Emissions: Global warming, pollution, loss of biodiversity...cows? Did you know that one cow's annual output of methane--the gas that largely responsible for global warming--is equivalent to a car burning 235 gallons of gasoline? According to this Ted Talk by Mark Bittman, after energy production, livestock is the second highest contributor to atmosphere-altering gases, even more than transportation. 

Land Degradation: The World Health Organization says livestock production is a major source of this environmental process in which an inordinate amount of land is used for grazing. The expansion of livestock-grazing land is also a major cause of deforestation world-wide.

Water Shortage: 8% of global human water use goes toward livestock production, and water used for animals is the "largest sectoral source of water pollutants," according to the U.N.'s Food and Agriculture Organization. In the desert Southwest where water shortages hit close to home, I have to say this is troubling.


Everyone who doesn't want more money, raise your hand. Okay, great, we're all on the same page. You don't have to be a budget analyst to realize that meat is expensive--significantly more expensive than plant-based foods. For our family, I'm happy to cut costs by swapping meat for vegetables, dairy, and whole grains. As many others before me have noted, limiting your meat consumption allows you the luxury of paying a higher price for better quality meat when you do buy it. 

So now that I've given you my reasons for reducing meat eating (and aren't they convincing? yes? yes?), let me quickly address the other side of the coin...

Why I'm Not a Full-Time Vegetarian

Because I don't wanna be!

Haha, The End.

Just kidding. My reasons for not committing to full-time vegetarianism are somewhat selfish, but also partly (I believe) founded in dietetic science. The boil down to convenience, nutritional adequacy, and taste preference. 

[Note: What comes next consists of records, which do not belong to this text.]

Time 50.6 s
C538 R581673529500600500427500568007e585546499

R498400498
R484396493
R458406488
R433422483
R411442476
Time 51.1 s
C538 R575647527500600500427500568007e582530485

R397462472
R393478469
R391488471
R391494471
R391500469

Convenience: Like I said, selfish. But also not selfish. Meat is a way of life in the U.S., and I never want to be the one person in the party who makes everyone else bend over backwards to accommodate my diet. As an American with mostly non-hippie friends, I feel meat is inevitable in my life.

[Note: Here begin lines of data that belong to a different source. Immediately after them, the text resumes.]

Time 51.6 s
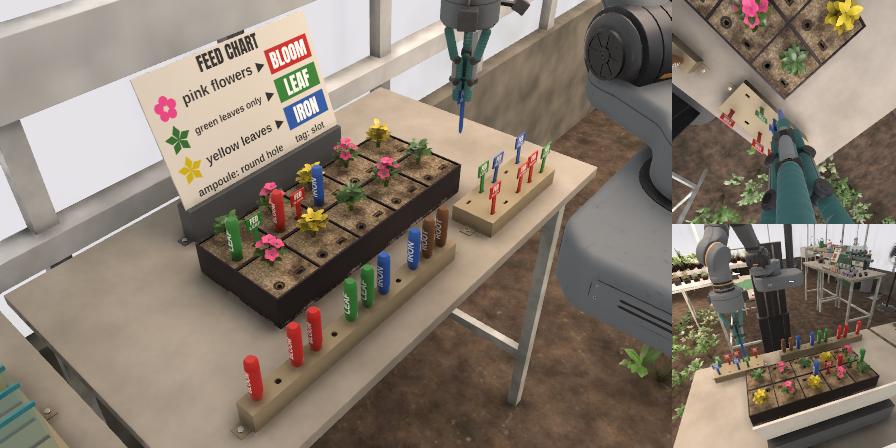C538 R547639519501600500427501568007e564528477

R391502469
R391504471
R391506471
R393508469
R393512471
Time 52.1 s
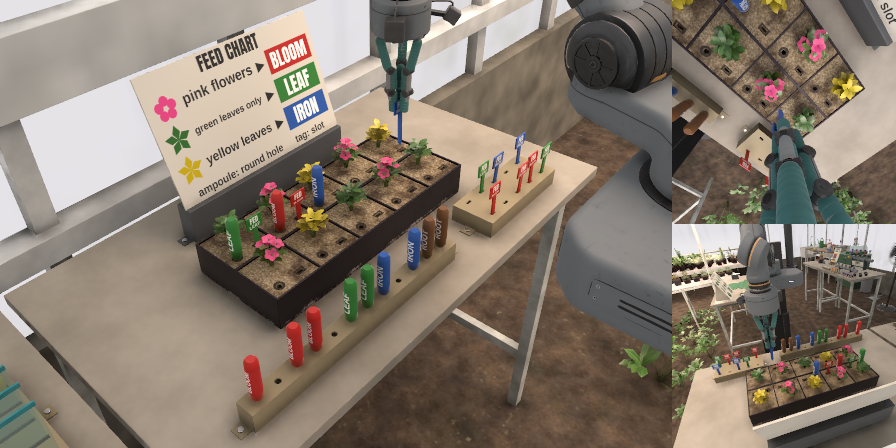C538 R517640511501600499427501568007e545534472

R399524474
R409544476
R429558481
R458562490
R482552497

Adequacy: Yes, I know plenty of vegetarians get all the vitamins and minerals and nutrients their bodies need. But I realize that consuming adequate amounts of Vitamin B12, Vitamin D, protein, etc. on a purely vegetarian diet would require an additional level of awareness and effort I'm just not ready for, especially since I cook for 5 people.

Taste: The thought of giving up hamburgers, chicken pot pie, and pulled pork forever brings me sincere sadness. Food is one of life's greatest pleasures and I believe we are entitled to enjoy it. I happen to enjoy meat, in moderation.

So what say you? How's about resolving to reduce your meat intake in this beautiful new year? I believe you can't go wrong in giving it a try!